Un polar qui sort de l’ordinaire !

Sundernono - Nice - 41 ans - 28 août 2023


Que vive le polar ethnologique ! 8 étoiles

Une plongée dans la Thaïlande !
Loin du cliché touristique : un flic qui vit au milieu de la concussion, l'accepte et vit avec. Du choc culturel : américain- thaïlandais ! Une approche bizarre et des rencontres étonnantes.
L'histoire policière disparaît au profit de l'intérêt autour de ce que propose l’historiographie de ce drôle de pays. Le livre a été écrit avant la radicalisation du régime politique (quoique ?).
Pour qui, comme moi, n'a aucune connaissance particulière de ce qu’est la Thaïlande, c'est un ouvrage extra-ordinaire que je recommande chaudement.
Quelle monde étonnant que celui du bouddhisme !
A vous d'y entrer si vous souhaiter dépasser les clichés.

DE GOUGE - Nantes - 68 ans - 21 octobre 2015


Une fantastique plongée aux tréfonds de la "cité des anges" 7 étoiles

Pour qui ne connait pas la Thaïlande, pour qui voudrait s'aventurer seul le soir dans les bas-fonds de la capitale tentaculaire du Royaume de Siam, ce livre est une remarquable introduction, à lire d'une traite dans l'avion qui vous y emmènera.
L'intrigue est loin d'être exceptionnelle, elle est même passablement tirée par les cheveux.
Le style est agréable, mais sans relief particulier, et surtout sans l'humour qui seul nous permet d'apprécier pleinement un polar.
Mais la description de l'âme thaïe est remarquable: à vrai dire, personne à ma connaissance n'a jamais aussi bien rendu l'approche siamoise des problèmes que nous rencontrons tous ici bas que John Burdett.
La gent féminine thaïlandaise est ainsi peinte dans son vrai jus, à mille lieues de ce peuvent s'imaginer les occidentaux.
Drogue, sexe mais surtout philiosophie de l'amour tarifé, voilà l'atmosphère dans laquelle baigne ce remarquable traité de la vraie vie à Bangkok.
A lire immédiatement si vous connaissez déjà cette capitale ou projetez de vous y rendre ! Très probablement, ce livre décevra, voire ennuiera, les autres.

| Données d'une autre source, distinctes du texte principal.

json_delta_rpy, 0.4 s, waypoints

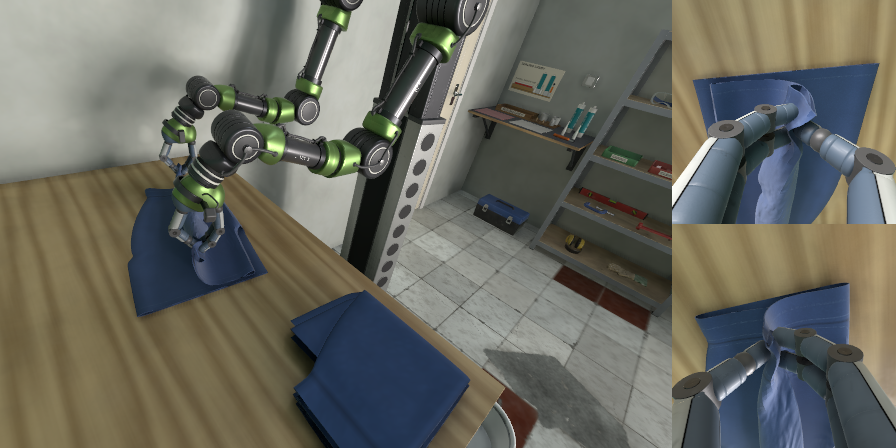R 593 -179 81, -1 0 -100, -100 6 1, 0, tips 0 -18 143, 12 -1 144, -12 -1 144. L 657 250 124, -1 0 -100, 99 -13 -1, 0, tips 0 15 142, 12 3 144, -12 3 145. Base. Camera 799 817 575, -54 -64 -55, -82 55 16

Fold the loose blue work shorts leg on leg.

Noir de Polars - PARIS - 56 ans - 28 mai 2011


kâa chăy-lêey 6 étoiles

Pour moi, l’intérêt pour la trame policière – une histoire de trafic de jade – a diminué au fur et à mesure que l’on raconte Bangkok vu de l’intérieur. Là est l’originalité de ce polar. Mais, l’auteur se concentre sur les mœurs sexuelles du pays – déjà bien connues par la majorité. Les convictions spirituelles du policier bouddhiste auraient dû occuper plus de place, car la notion de karma est rarement explorée en littérature.

Le style de Burdett comporte des manies agaçantes : ce ton insinuant que tous les étrangers (farangs) sont inférieurs ; la façon dont il remplace soudainement le narrateur ; et de longues descriptions inutiles, sur la chirurgie de changement de sexe par exemple.

Un thriller moyen pas vraiment haletant qui a de la difficulté à trouver son identité.